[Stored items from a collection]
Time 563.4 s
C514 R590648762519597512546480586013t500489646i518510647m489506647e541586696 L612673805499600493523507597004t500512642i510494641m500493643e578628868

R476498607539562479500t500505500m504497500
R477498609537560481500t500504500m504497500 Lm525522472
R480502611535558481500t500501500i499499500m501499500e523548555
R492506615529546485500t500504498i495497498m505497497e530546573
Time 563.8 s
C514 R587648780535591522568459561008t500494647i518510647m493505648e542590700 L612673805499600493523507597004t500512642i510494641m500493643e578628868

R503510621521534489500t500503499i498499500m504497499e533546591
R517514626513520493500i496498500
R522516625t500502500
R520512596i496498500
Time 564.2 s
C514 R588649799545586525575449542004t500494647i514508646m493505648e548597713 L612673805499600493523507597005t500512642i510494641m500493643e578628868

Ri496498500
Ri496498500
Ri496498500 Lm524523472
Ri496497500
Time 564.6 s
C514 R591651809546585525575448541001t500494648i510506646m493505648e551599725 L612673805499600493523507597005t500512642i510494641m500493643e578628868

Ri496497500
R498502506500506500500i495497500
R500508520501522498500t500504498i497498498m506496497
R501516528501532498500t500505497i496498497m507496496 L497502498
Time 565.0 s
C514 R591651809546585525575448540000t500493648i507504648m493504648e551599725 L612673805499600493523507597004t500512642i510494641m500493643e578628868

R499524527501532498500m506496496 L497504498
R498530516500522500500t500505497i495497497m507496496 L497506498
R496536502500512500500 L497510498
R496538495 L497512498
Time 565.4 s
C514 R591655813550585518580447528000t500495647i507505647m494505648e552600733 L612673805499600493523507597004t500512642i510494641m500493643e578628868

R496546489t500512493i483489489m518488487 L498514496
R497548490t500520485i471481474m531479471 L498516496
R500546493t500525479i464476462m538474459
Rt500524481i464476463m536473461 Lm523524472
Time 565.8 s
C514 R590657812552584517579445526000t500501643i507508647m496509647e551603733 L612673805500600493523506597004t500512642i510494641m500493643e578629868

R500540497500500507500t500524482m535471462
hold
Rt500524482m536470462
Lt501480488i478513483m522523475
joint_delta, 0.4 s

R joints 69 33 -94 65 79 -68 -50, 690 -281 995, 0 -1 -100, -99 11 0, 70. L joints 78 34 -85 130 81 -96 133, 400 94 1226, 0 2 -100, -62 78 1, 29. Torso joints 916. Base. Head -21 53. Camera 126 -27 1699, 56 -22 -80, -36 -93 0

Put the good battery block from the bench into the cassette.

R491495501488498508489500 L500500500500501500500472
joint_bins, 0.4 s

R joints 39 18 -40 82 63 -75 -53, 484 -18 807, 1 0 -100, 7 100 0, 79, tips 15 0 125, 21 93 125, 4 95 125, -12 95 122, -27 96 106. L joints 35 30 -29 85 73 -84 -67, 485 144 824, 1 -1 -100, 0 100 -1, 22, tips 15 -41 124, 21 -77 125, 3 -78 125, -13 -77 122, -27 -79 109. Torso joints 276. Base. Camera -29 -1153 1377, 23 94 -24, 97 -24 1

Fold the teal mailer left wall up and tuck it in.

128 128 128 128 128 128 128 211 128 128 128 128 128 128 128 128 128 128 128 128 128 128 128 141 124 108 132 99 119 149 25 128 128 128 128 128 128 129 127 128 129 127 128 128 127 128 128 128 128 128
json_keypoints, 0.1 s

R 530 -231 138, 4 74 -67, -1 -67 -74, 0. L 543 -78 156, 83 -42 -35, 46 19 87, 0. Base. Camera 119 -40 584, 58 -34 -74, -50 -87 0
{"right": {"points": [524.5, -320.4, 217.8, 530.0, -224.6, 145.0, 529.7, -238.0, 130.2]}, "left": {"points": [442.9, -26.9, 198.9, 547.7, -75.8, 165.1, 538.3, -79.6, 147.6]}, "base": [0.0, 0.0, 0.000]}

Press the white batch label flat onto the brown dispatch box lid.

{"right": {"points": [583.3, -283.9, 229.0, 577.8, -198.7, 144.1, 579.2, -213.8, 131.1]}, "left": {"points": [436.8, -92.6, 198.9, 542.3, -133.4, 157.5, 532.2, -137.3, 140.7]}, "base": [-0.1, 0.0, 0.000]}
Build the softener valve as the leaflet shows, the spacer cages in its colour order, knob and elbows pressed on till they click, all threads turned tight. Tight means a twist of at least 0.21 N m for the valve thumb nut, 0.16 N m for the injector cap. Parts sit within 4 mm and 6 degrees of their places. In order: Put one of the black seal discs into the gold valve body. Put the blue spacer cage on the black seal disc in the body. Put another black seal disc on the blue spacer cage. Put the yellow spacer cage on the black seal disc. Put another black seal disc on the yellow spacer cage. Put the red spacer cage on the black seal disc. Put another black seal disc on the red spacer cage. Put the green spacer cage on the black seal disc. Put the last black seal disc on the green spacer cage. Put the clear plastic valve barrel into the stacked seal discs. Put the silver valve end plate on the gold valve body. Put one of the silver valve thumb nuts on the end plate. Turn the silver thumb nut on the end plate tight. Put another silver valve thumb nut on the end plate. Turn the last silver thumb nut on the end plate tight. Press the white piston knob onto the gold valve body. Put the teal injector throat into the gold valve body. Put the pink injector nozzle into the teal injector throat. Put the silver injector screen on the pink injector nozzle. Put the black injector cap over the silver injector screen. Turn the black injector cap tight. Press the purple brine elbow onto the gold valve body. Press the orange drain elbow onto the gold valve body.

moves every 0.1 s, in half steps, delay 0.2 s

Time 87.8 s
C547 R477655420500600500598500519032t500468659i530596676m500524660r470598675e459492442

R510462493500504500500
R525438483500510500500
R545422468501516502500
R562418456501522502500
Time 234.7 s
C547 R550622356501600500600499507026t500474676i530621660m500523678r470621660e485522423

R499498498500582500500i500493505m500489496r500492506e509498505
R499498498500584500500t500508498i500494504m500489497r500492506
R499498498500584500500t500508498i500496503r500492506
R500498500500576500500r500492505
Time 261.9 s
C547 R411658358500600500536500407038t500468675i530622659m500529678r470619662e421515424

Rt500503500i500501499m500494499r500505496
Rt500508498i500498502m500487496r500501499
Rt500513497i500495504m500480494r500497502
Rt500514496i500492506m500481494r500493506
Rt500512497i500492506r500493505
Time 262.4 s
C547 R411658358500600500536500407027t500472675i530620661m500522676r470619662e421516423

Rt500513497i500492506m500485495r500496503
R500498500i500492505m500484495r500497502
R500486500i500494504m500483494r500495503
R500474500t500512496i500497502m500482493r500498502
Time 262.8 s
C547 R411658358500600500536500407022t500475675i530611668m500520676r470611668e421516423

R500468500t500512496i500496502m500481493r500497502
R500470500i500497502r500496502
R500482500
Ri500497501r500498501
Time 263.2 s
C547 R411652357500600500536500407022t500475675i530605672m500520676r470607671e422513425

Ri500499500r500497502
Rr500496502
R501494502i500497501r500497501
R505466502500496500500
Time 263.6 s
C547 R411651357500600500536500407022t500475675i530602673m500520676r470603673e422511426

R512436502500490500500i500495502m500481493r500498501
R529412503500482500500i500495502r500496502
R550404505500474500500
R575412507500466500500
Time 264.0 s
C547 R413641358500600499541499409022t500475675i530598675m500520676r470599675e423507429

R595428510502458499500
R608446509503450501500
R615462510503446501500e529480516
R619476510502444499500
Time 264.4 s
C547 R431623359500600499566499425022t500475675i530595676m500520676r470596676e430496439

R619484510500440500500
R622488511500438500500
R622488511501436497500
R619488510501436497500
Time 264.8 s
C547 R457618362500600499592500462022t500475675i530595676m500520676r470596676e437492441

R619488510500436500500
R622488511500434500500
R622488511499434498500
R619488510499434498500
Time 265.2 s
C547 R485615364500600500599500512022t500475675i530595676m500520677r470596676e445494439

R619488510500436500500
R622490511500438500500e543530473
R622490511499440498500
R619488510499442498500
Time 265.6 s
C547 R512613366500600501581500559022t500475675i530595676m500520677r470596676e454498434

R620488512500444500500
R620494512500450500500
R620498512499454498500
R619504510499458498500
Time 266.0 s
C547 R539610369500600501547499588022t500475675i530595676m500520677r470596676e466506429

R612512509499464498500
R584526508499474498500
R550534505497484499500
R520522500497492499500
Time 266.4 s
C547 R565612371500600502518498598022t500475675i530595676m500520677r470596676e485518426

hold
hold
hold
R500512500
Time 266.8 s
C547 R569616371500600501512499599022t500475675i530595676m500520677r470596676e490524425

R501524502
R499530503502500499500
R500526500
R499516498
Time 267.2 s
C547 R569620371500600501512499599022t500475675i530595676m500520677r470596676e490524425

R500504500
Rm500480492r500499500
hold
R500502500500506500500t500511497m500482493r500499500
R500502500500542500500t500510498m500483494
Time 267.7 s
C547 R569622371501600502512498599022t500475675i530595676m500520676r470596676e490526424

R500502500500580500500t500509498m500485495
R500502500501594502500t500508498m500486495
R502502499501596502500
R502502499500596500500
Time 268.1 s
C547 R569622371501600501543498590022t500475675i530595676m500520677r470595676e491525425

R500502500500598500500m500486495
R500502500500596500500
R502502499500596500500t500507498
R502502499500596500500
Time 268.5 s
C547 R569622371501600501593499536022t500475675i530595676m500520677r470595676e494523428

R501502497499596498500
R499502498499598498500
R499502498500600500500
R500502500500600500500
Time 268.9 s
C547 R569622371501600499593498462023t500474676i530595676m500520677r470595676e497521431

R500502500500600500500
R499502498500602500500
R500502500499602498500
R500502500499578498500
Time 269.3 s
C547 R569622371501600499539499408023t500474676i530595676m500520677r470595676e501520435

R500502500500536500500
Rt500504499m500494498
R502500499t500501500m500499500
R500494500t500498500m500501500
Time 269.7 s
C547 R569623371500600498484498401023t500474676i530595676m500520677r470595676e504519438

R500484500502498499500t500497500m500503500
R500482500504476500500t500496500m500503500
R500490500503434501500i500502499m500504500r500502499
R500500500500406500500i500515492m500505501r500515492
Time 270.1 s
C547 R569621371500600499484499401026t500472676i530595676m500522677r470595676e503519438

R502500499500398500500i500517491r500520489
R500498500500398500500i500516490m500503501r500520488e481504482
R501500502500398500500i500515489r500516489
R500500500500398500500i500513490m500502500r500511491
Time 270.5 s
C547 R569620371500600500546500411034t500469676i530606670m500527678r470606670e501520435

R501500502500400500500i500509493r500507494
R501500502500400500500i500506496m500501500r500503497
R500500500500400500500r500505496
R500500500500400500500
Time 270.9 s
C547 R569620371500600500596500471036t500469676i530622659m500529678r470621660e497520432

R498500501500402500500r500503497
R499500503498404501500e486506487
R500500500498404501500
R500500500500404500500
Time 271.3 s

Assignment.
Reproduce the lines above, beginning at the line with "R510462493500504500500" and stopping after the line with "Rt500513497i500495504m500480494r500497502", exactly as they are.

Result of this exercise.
R510462493500504500500
R525438483500510500500
R545422468501516502500
R562418456501522502500
Time 234.7 s
C547 R550622356501600500600499507026t500474676i530621660m500523678r470621660e485522423

R499498498500582500500i500493505m500489496r500492506e509498505
R499498498500584500500t500508498i500494504m500489497r500492506
R499498498500584500500t500508498i500496503r500492506
R500498500500576500500r500492505
Time 261.9 s
C547 R411658358500600500536500407038t500468675i530622659m500529678r470619662e421515424

Rt500503500i500501499m500494499r500505496
Rt500508498i500498502m500487496r500501499
Rt500513497i500495504m500480494r500497502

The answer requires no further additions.